By pushing the boundaries of what an art exhibition can be, Jeannie Wu also hopes to also change the way Hong Kong people approach contemporary art. “In general the people of Hong Kong, no matter their social strata, have a shallow approach to contemporary art, which makes me feel very helpless. They see the art but they don’t and can’t approach it, as if there is a thin layer of cling film binding them,” she says. “Hong Kong people have this habit where they walk into an exhibition and ask, ‘What does this artwork mean?’ Why do people expect that everything has a specific answer to it or expect that artists must have a message they want to deliver through their art? Can’t there just be no reason at all?”

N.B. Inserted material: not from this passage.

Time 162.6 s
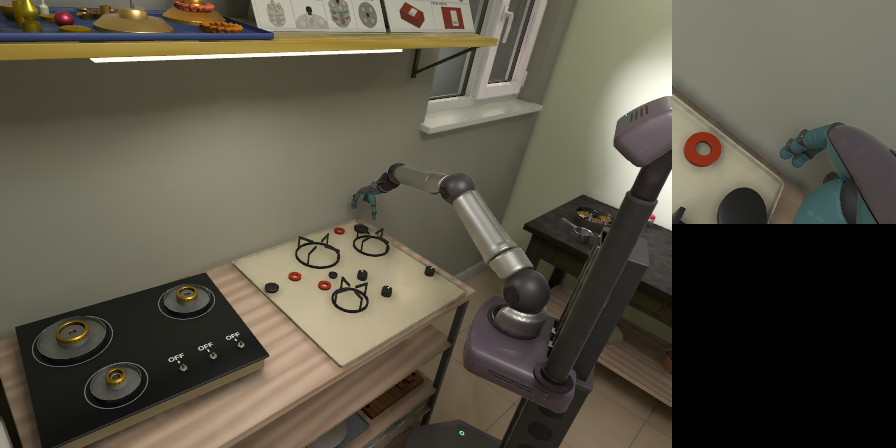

Jeannie Wu may not have all the answers. But there’s no doubt she will continue to promote HART as a platform to bring different voices and viewpoints together in the spirit of unity and connection. And if the audience leaves an exhibition like Household Gods having broken through the thin cling film that binds them, then all the better. 

Household Gods is on from 30 September to 21 November 2020 at HART Hall, G/F, H Queen’s, 80 Queen’s Road Central.